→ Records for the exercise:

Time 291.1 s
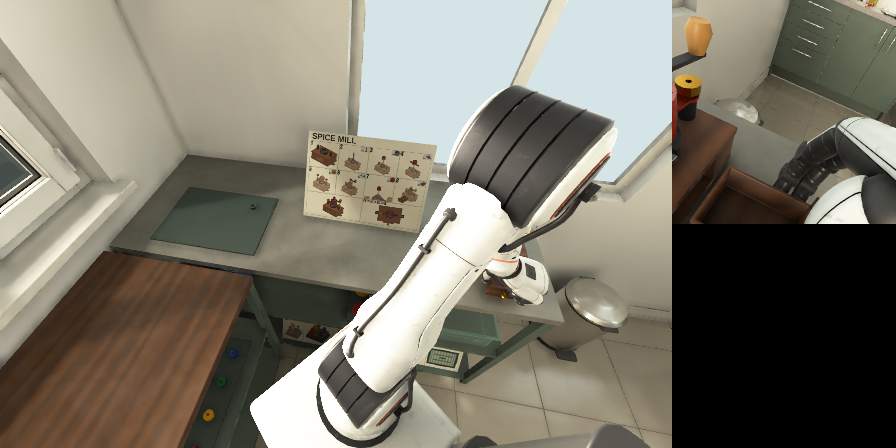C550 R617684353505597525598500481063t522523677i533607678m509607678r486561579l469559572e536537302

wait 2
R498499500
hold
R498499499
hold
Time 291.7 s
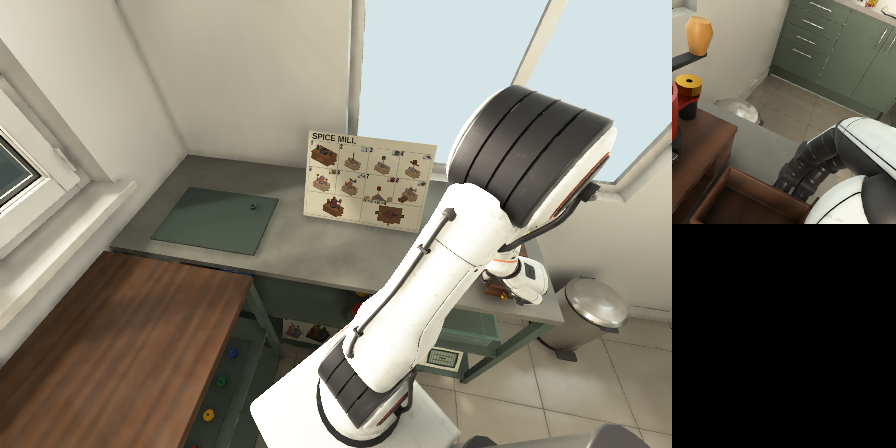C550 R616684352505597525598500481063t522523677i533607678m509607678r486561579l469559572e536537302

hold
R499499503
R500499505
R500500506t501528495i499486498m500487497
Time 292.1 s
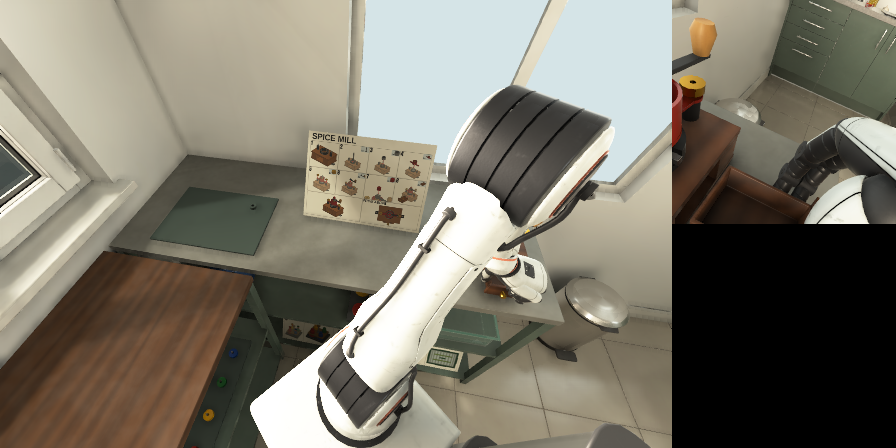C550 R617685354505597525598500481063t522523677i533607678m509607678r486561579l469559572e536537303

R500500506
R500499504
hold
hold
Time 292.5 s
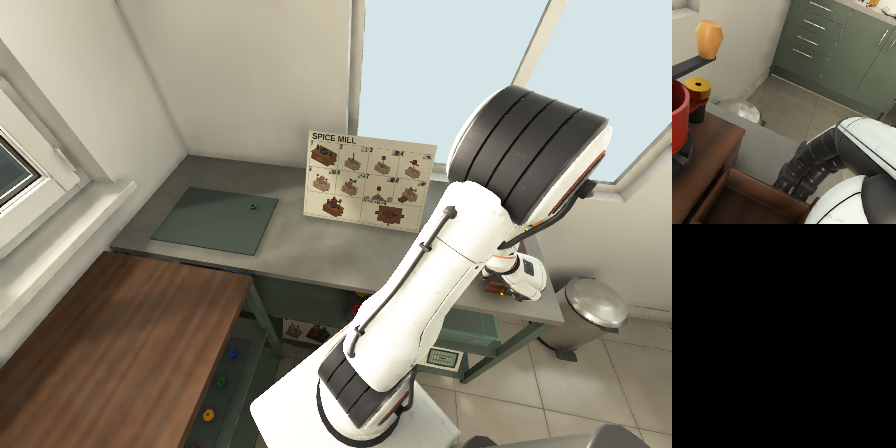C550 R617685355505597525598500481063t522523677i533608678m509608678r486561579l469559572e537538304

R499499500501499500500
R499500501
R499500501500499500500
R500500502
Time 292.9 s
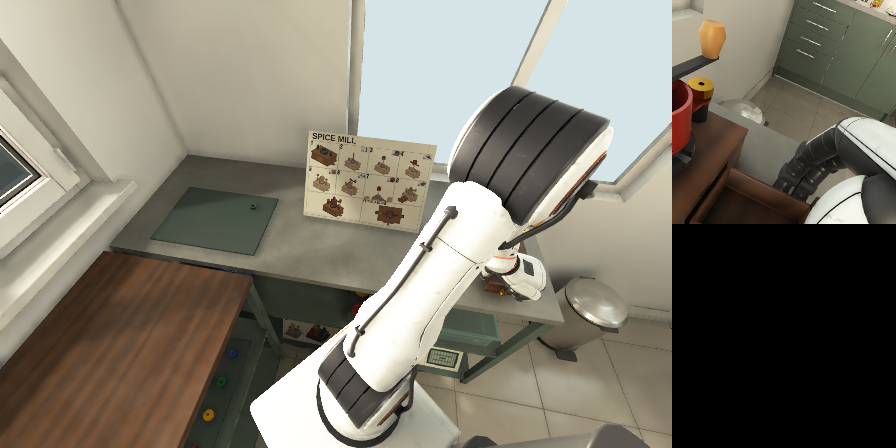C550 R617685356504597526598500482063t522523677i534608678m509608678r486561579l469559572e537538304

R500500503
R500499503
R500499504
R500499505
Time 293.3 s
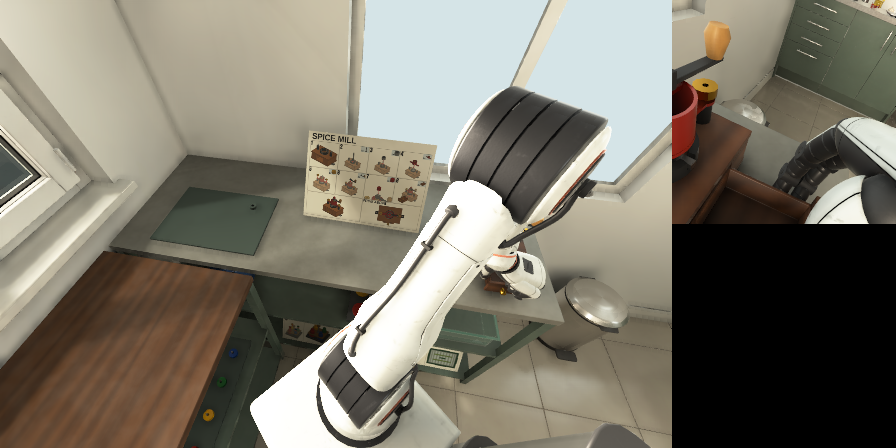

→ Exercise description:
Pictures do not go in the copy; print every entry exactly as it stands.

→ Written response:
Time 291.1 s
C550 R617684353505597525598500481063t522523677i533607678m509607678r486561579l469559572e536537302

wait 2
R498499500
hold
R498499499
hold
Time 291.7 s
C550 R616684352505597525598500481063t522523677i533607678m509607678r486561579l469559572e536537302

hold
R499499503
R500499505
R500500506t501528495i499486498m500487497
Time 292.1 s
C550 R617685354505597525598500481063t522523677i533607678m509607678r486561579l469559572e536537303

R500500506
R500499504
hold
hold
Time 292.5 s
C550 R617685355505597525598500481063t522523677i533608678m509608678r486561579l469559572e537538304

R499499500501499500500
R499500501
R499500501500499500500
R500500502
Time 292.9 s
C550 R617685356504597526598500482063t522523677i534608678m509608678r486561579l469559572e537538304

R500500503
R500499503
R500499504
R500499505
Time 293.3 s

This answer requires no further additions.